Telegarf agent is getting into crashLoopBackOff because of unavailability of the MQTT consumer endpoint

I was trying to deploy telegraf-agent pod with the below configuration file:

[[inputs.mqtt_consumer]]
      alias = "input_mqtt_consumer_host"
      servers = [
        "mqtt://mqtt:1883"
      ]
      topics = [
        "sig/edge/gms/+/postmetrics", 
        "sig/edge/gms/+/postlocalmetrics"
      ]
      startup_error_behavior = "retry"
      json_strict = true
      tag_keys = [
        "tags_*"
      ]
      data_format = "json"
      json_name_key = "measurement"
      json_query = "metrics"
      json_string_fields = [
        "fields_*"
      ]
      json_time_format = "unix"
      json_time_key = "epochtime"
      json_timezone = "UTC"
      [inputs.mqtt_consumer.tags]
        tags_sig_host = "REPLACE_WITH_HOST_NAME"

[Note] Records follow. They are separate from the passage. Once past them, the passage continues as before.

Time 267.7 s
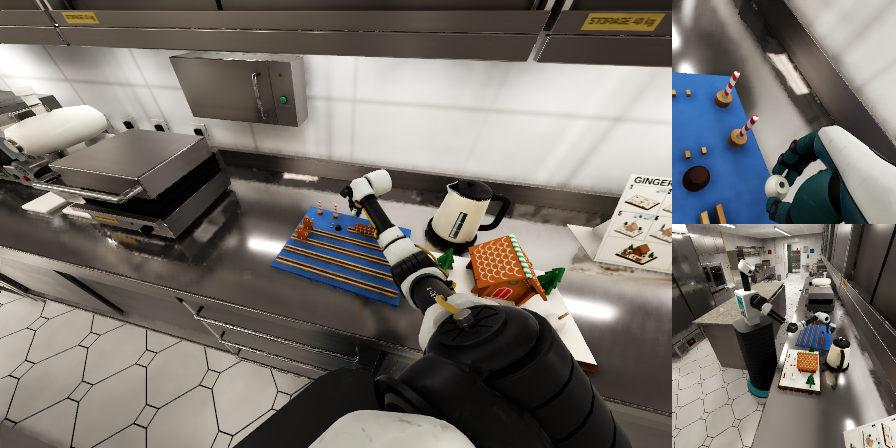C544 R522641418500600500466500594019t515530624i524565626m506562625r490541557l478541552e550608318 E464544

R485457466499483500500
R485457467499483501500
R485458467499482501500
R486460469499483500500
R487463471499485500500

The telegraf-agent pod is going to crashLoopBackOff state because it is unable to connect to MQTT endpoint.
My telegraf agent is part of the helm chart: chart1 and MQTT is the part of helm chart: chart2.
First chart1 will be installed and then chart2.

Below are the logs of telegraf-agent:

[[rishavkumarj@sigdev00 sig_edge]$ kc logs telegraf-agent-6bbdfd8bd4-tgl9p
2024-09-11T05:04:19Z I! Loading config: /etc/telegraf/telegraf.conf
2024-09-11T05:04:19Z I! Starting Telegraf 1.31.0 brought to you by InfluxData the makers of InfluxDB
2024-09-11T05:04:19Z I! Available plugins: 234 inputs, 9 aggregators, 32 processors, 26 parsers, 60 outputs, 6 secret-stores
2024-09-11T05:04:19Z I! Loaded inputs: http_listener_v2 internal mqtt_consumer
2024-09-11T05:04:19Z I! Loaded aggregators: 
2024-09-11T05:04:19Z I! Loaded processors: enum
2024-09-11T05:04:19Z I! Loaded secretstores: 
2024-09-11T05:04:19Z I! Loaded outputs: health influxdb_v2
2024-09-11T05:04:19Z I! Tags enabled: 
2024-09-11T05:04:19Z I! [agent] Config: Interval:10s, Quiet:false, Hostname:"", Flush Interval:10s
2024-09-11T05:04:19Z D! [agent] Initializing plugins
2024-09-11T05:04:19Z D! [agent] Connecting outputs
2024-09-11T05:04:19Z D! [agent] Attempting connection to [outputs.influxdb_v2::output_to_global_pipeline]
2024-09-11T05:04:19Z D! [agent] Successfully connected to outputs.influxdb_v2::output_to_global_pipeline
2024-09-11T05:04:19Z D! [agent] Attempting connection to [outputs.health]
2024-09-11T05:04:19Z I! [outputs.health] Listening on http://0.0.0.0:8888
2024-09-11T05:04:19Z D! [agent] Successfully connected to outputs.health
2024-09-11T05:04:19Z D! [agent] Starting service inputs
2024-09-11T05:04:19Z I! [inputs.http_listener_v2::input_http_listener_v2_host] Listening on 0.0.0.0:8087
2024-09-11T05:04:19Z E! [telegraf] Error running agent: starting input inputs.mqtt_consumer::input_mqtt_consumer_host: network Error : dial tcp: lookup mqtt on 10.96.0.10:53: no such host](https://)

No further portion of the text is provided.